Now, he’s happy living alone. He always has been a bit of a loner, enjoying nights in his fields, and he admits to sometimes singing along to the karaoke player we gave him. There are frequent visitors, family (including the daughter
who took his truck, but not his wife), and friends as ancient as him who sit around and smoke and drink beer if they can afford it. His life has just been improved by the addition of a hot shower to the bathroom. A flush toilet might be the final
step to giving him (and me on my occasional visits) an even more comfortable life. And he has a small motor bike to get around on, to go visiting.

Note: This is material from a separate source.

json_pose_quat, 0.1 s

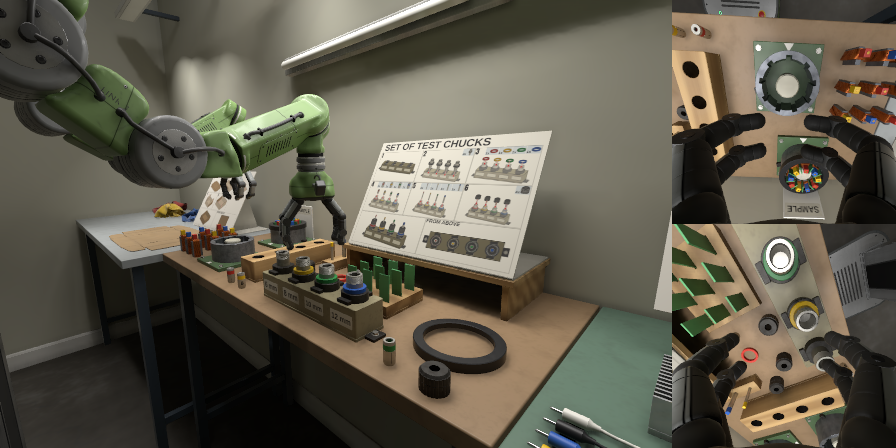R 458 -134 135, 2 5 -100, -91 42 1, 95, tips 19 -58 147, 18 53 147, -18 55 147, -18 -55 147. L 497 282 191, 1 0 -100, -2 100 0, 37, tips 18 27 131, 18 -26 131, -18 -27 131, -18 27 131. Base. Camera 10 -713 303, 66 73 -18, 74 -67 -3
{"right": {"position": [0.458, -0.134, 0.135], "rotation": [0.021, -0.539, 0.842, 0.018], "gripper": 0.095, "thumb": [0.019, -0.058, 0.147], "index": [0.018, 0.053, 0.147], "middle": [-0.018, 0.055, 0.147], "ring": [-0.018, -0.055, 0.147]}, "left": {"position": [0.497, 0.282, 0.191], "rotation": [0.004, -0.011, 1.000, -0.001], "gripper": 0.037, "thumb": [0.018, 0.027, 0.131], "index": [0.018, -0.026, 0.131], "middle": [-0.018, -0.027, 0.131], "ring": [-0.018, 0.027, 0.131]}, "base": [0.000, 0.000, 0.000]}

I stand outside the house sniffing the clean air that is so alien to Bangkok, and early in the morning it is so cold I put on a jacket. Never have to do that in the Big Mango. A mist covers some of the ground, or smoke from bonfires rises
from the fields that adjoin our property. But I am still something to be stared at, deep in the countryside, and locals passing by on bikes or pickups call out. Sometimes, I find their ignorance annoying and childish, but they mean well so now
and then I respond with a wave.

wonderland clinic

Moving some wood to another place, I disturb a large lizard – green, black and with a trace of yellow, the skin is as smooth as a snakes. I later find a couple of smaller ones of the same type. That night, a huge lizard, a tuk gae, is hanging
around near the ceiling. It’s about a foot long, a third of a metre, and a rather washed-out grey with orange hoops. It ignores us. My father-in-law says he’s a familiar visitor, and I wonder where he hides during the heat of the
day.

We go up the road to Somdet so I can check my e-mail. Somdet is the administrative centre for the region, but is in fact little more than a busy crossroads. The cultural centre of Somdet is the 7-11, and the social centre probably the Somdet
Hotel. (by the way, did you know that 7-11 is so-called because they used to trade from 7am to 11pm. If you did, sorry for wasting your time. If you didn’t, you go to bed a little wiser than when you woke up, always a good thing to do).

We had a meal at the Somdet Hotel once, when I was still raw to Thailand. I noticed there were several girls putting on make-up and assumed they were singers with a band that would appear later. My wife told me I had mis-read the situation,
and I learned how widespread Thailand’s legendary night life and love of P4P really is. We also stayed there once, before we bought the house, preferring that to sleeping on the floor at her parents house. I think we had a deluxe room because
there was a sofa there which was actually more comfortable than the bed. The hotel gives a new meaning to the term ‘basic’, although Michael Palin has stayed in worse in countries that don’t pretend they are anything else
than third world.

We finish the visit with a meal with the family at a Somdet restaurant. Eight people, 810 baht, including drinks. A little over $20. As Stick has said, many people don’t live here for the class and infrastructure, they live here because
it’s cheap. We have with us two kids, although one is 26. She looks and acts like a western 14-year old might. I call her Little Voice, after one of Michael Caine’s best and most under-rated movies. She can’t sing like the
character in the movie, as far as I know, but she rarely says a word, and even then it is barely above a whisper. Her brothers are the same. I swear they came and stayed with us in Bangkok for a long weekend, and I don’t remember them saying
a word. Spooky, and for some reason unsettling and annoying. It would be easy to blame their parents for not instilling any personality in them, but the parents are outgoing enough and the father is even a school teacher and surely knows how to
handle kids. Strange.

Packing to leave, I find a dragonfly’s wing stuck on the soap.